Closely spaced parallel stretches of that wire have to follow certain
rules. The very sparse spacers (every 11 feet for 160m) mean that they can
be ignored. Spacers every foot will change behavior. An FCP's
representation as a collection of shorted transmission lines does NOT show
the RF fields at ground, which is the crying necessity for an FCP in the
first place.
Luckily for this post the entire FCP and aerial wire is above ground and
can use NEC 2 with some accuracy. Not so with ground radials. There the
need for NEC4 starts to rear its ugly head.
If one has an apparent issue to solve with common mode on a balanced
transmission line, literal modeling of the transmission line is the clean
way you get to see what is going on. That is how we determined that running
QRO, we had at the antenna end of 450' of Wireman #554 a modeled 900 volts
common mode imbalance being placed across ferrite core "balun" windings for
suppression.

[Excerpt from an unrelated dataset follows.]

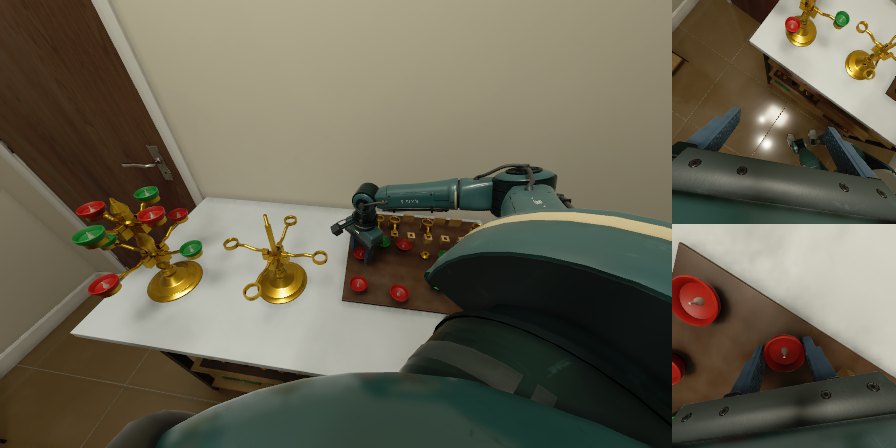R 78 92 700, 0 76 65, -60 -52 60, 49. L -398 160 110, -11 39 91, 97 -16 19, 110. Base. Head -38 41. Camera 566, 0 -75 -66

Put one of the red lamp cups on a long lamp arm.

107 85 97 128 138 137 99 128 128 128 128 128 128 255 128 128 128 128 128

The cores in turn were literally being burned up. We were
using a 4:1 to drop #554's actual 360 ohms down to 90 ohms resistive to a
series vacuum cap, then to an up 90 foot, out 105 inverted L over an FCP.
This was a problem in 2010, one reason that led to using a 4:1 isolation
transformer on a T400A-2 #2 powdered iron core with beefy polyimide+teflon
insulation between windings and windings to core. That event is chronicled
in the 2012 NCJ article you can find on k2av.com .
I went to using NEC4/Pro EZNEC exclusively in 2002, but you don't need Pro
to model an L over FCP, just one of the NEC2 versions that will handle the
number of segments.
I learned about the method for closely spaced wire earlier, like 1998 or
1999. I think something to do with folded dipoles and 82 ohm handmade
balanced feedline. I could have gotten it from W4RNL, or W7EL. Most likely
Roy, but the exact memory of that time has turned quite fuzzy and I'm not
sure who put me onto it But I do remember I didn't find it myself. The
EZNEC doc had those particulars at least as far back as V2. Then that was a
printable Microsoft Word dot doc file included with the distribution.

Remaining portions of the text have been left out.